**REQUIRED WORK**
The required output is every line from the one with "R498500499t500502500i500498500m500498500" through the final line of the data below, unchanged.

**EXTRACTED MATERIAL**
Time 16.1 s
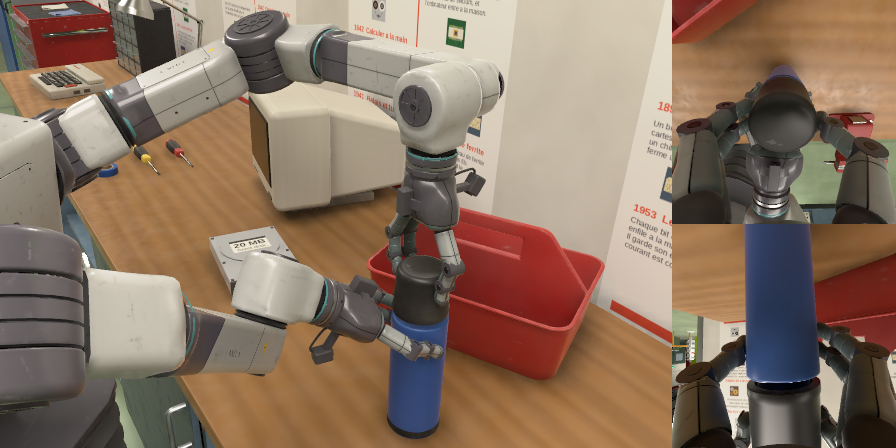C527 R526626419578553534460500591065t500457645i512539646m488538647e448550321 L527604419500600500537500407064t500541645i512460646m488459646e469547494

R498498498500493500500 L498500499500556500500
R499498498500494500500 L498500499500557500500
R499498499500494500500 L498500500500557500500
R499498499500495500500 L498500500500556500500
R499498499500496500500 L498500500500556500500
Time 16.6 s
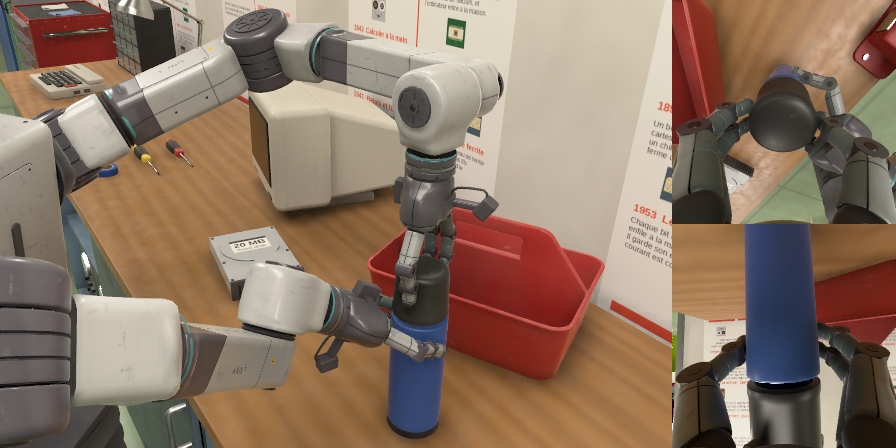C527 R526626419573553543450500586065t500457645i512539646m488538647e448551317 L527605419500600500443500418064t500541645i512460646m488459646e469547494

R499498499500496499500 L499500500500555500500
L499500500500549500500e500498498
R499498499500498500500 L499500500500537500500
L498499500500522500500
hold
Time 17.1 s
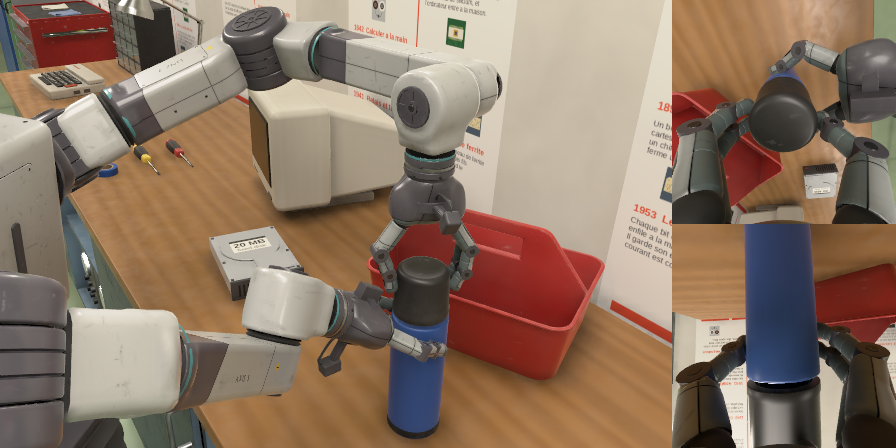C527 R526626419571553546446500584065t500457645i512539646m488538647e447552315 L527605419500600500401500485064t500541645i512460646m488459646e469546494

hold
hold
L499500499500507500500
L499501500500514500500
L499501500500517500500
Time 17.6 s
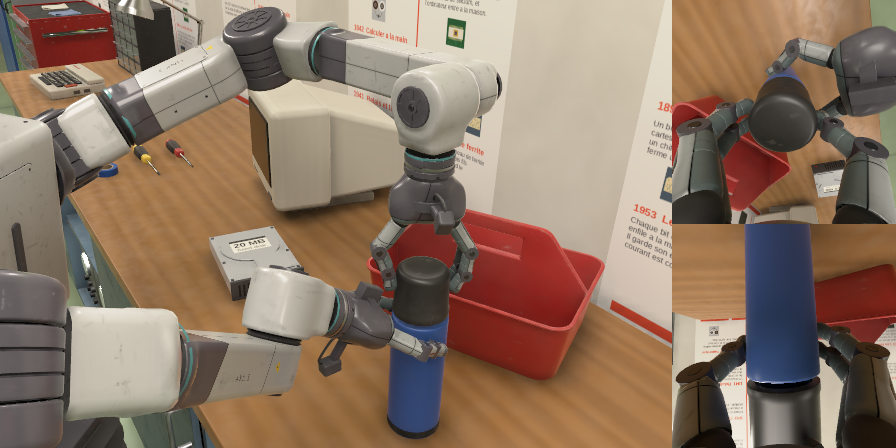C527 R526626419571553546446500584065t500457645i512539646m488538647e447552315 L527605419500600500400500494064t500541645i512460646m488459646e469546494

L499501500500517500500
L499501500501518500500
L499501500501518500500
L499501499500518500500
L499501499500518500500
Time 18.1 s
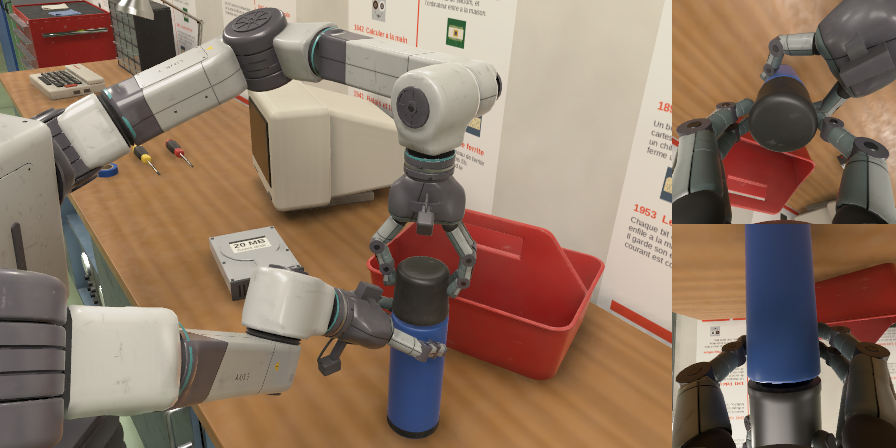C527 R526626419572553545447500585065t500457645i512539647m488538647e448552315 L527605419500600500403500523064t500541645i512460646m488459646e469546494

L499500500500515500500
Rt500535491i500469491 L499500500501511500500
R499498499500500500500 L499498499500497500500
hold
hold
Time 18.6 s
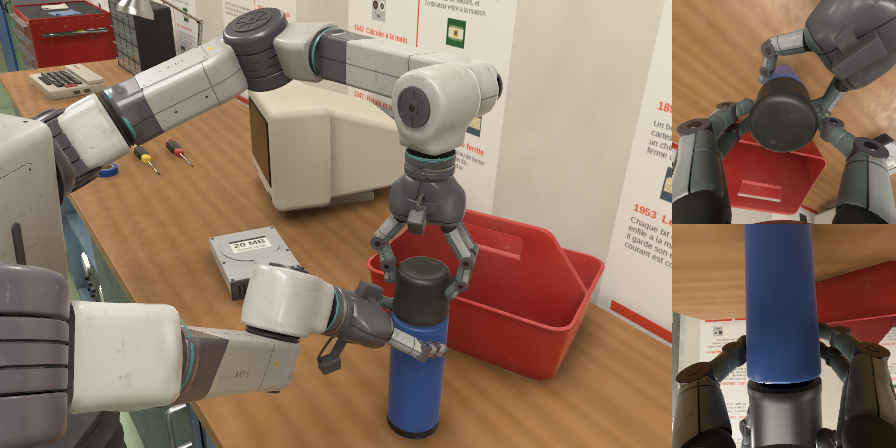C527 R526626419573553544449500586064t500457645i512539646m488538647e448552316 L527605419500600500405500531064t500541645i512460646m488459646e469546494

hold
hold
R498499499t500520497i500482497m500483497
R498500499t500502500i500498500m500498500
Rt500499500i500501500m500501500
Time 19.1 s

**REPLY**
R498500499t500502500i500498500m500498500
Rt500499500i500501500m500501500
Time 19.1 s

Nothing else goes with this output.